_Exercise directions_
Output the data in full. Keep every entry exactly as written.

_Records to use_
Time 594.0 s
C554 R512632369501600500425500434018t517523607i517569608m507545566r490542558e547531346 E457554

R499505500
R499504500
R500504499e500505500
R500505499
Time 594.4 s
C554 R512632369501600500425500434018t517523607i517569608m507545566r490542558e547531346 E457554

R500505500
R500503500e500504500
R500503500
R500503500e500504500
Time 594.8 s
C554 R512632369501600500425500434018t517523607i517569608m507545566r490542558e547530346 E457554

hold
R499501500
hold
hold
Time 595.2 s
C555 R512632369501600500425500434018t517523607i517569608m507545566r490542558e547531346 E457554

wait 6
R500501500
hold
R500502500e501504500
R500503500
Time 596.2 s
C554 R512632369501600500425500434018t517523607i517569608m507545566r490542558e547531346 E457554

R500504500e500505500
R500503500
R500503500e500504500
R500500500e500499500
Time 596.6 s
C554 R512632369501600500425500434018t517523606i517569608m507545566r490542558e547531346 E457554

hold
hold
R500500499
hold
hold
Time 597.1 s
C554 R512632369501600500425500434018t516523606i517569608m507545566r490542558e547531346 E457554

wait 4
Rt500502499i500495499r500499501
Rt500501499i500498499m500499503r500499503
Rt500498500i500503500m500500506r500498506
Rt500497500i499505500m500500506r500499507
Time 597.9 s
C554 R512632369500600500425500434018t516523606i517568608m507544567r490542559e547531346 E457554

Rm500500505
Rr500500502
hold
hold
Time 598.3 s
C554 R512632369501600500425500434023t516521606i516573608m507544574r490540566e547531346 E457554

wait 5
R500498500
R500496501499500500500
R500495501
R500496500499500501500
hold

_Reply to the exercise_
Time 594.0 s
C554 R512632369501600500425500434018t517523607i517569608m507545566r490542558e547531346 E457554

R499505500
R499504500
R500504499e500505500
R500505499
Time 594.4 s
C554 R512632369501600500425500434018t517523607i517569608m507545566r490542558e547531346 E457554

R500505500
R500503500e500504500
R500503500
R500503500e500504500
Time 594.8 s
C554 R512632369501600500425500434018t517523607i517569608m507545566r490542558e547530346 E457554

hold
R499501500
hold
hold
Time 595.2 s
C555 R512632369501600500425500434018t517523607i517569608m507545566r490542558e547531346 E457554

wait 6
R500501500
hold
R500502500e501504500
R500503500
Time 596.2 s
C554 R512632369501600500425500434018t517523607i517569608m507545566r490542558e547531346 E457554

R500504500e500505500
R500503500
R500503500e500504500
R500500500e500499500
Time 596.6 s
C554 R512632369501600500425500434018t517523606i517569608m507545566r490542558e547531346 E457554

hold
hold
R500500499
hold
hold
Time 597.1 s
C554 R512632369501600500425500434018t516523606i517569608m507545566r490542558e547531346 E457554

wait 4
Rt500502499i500495499r500499501
Rt500501499i500498499m500499503r500499503
Rt500498500i500503500m500500506r500498506
Rt500497500i499505500m500500506r500499507
Time 597.9 s
C554 R512632369500600500425500434018t516523606i517568608m507544567r490542559e547531346 E457554

Rm500500505
Rr500500502
hold
hold
Time 598.3 s
C554 R512632369501600500425500434023t516521606i516573608m507544574r490540566e547531346 E457554

wait 5
R500498500
R500496501499500500500
R500495501
R500496500499500501500
hold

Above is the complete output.